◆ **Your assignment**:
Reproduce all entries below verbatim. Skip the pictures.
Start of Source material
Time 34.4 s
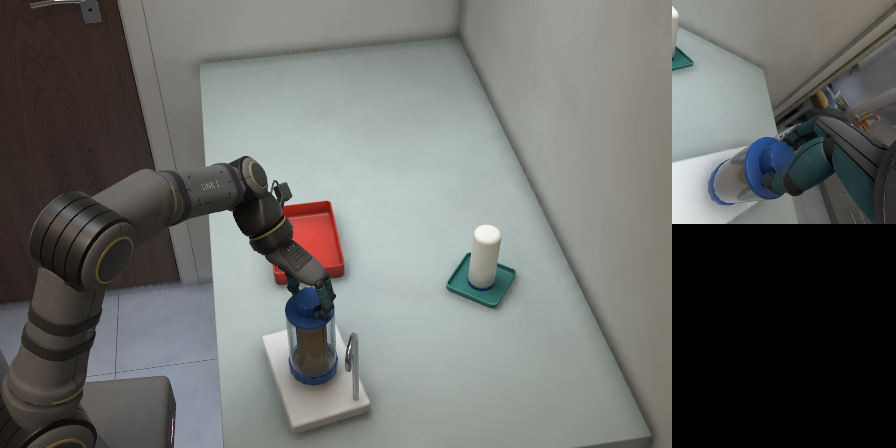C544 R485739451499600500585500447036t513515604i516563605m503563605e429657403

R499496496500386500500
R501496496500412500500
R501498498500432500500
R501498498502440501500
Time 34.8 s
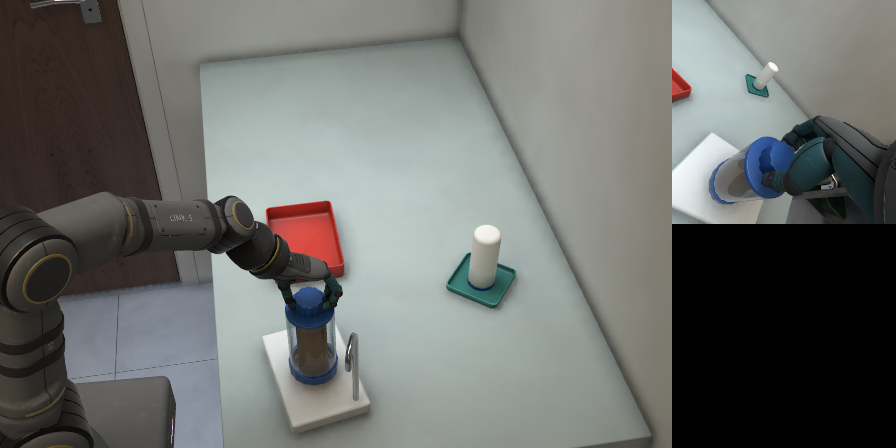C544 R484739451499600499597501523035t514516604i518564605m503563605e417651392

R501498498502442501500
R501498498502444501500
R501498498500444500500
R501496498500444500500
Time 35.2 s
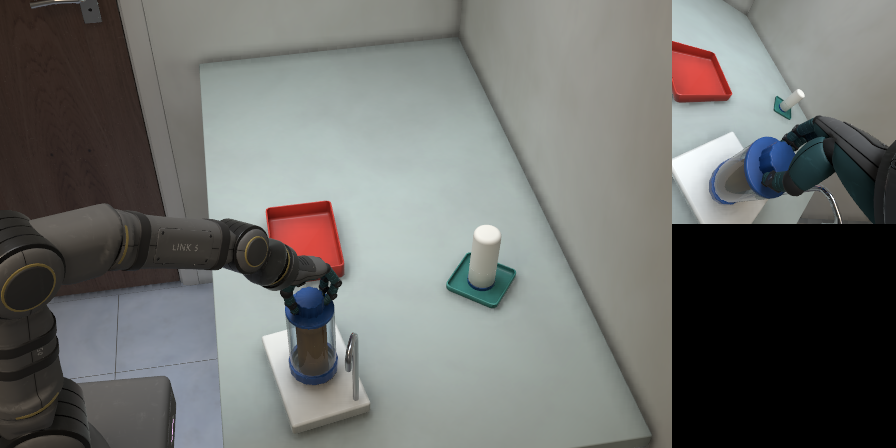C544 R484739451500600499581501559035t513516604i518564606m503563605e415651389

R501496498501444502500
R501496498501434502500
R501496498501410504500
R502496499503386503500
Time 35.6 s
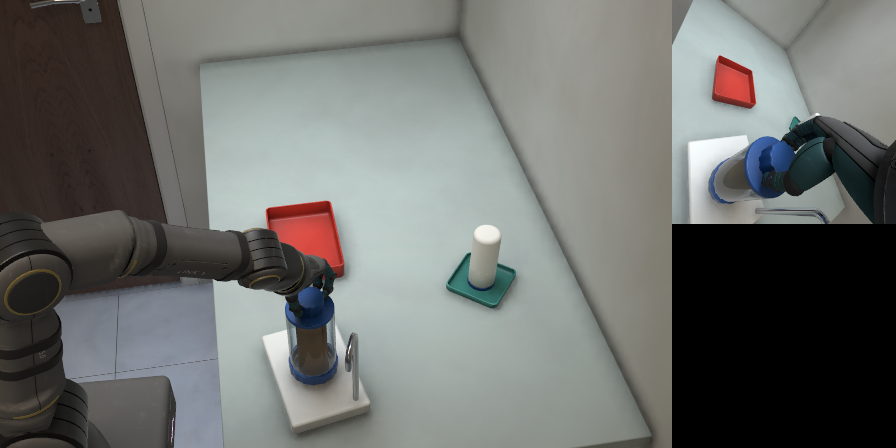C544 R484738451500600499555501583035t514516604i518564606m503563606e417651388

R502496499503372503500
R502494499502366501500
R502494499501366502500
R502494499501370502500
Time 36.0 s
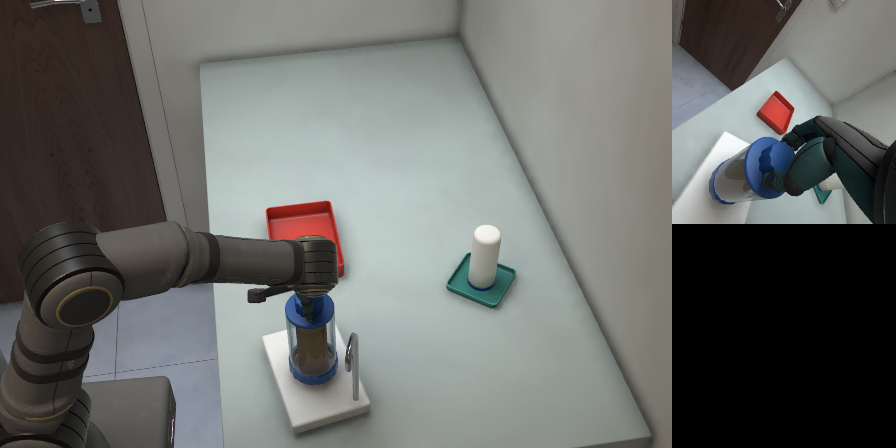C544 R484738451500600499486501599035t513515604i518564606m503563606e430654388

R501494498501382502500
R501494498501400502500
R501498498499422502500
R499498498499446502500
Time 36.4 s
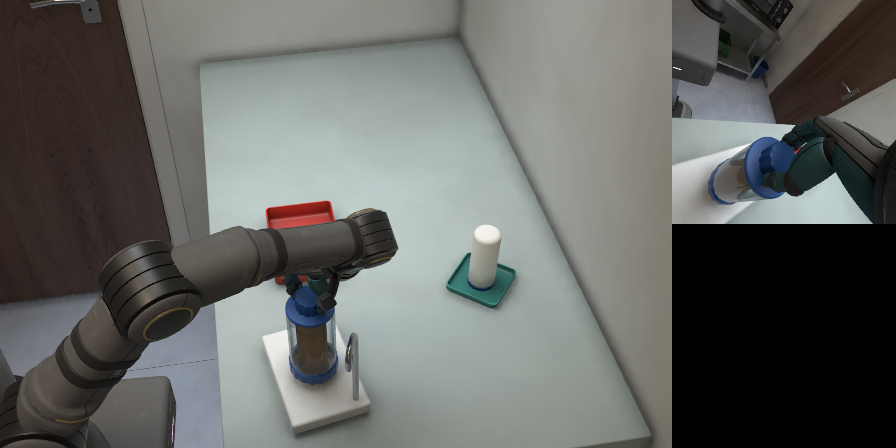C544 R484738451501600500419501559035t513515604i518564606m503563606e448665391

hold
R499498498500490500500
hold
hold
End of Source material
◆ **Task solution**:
Time 34.4 s
C544 R485739451499600500585500447036t513515604i516563605m503563605e429657403

R499496496500386500500
R501496496500412500500
R501498498500432500500
R501498498502440501500
Time 34.8 s
C544 R484739451499600499597501523035t514516604i518564605m503563605e417651392

R501498498502442501500
R501498498502444501500
R501498498500444500500
R501496498500444500500
Time 35.2 s
C544 R484739451500600499581501559035t513516604i518564606m503563605e415651389

R501496498501444502500
R501496498501434502500
R501496498501410504500
R502496499503386503500
Time 35.6 s
C544 R484738451500600499555501583035t514516604i518564606m503563606e417651388

R502496499503372503500
R502494499502366501500
R502494499501366502500
R502494499501370502500
Time 36.0 s
C544 R484738451500600499486501599035t513515604i518564606m503563606e430654388

R501494498501382502500
R501494498501400502500
R501498498499422502500
R499498498499446502500
Time 36.4 s
C544 R484738451501600500419501559035t513515604i518564606m503563606e448665391

hold
R499498498500490500500
hold
hold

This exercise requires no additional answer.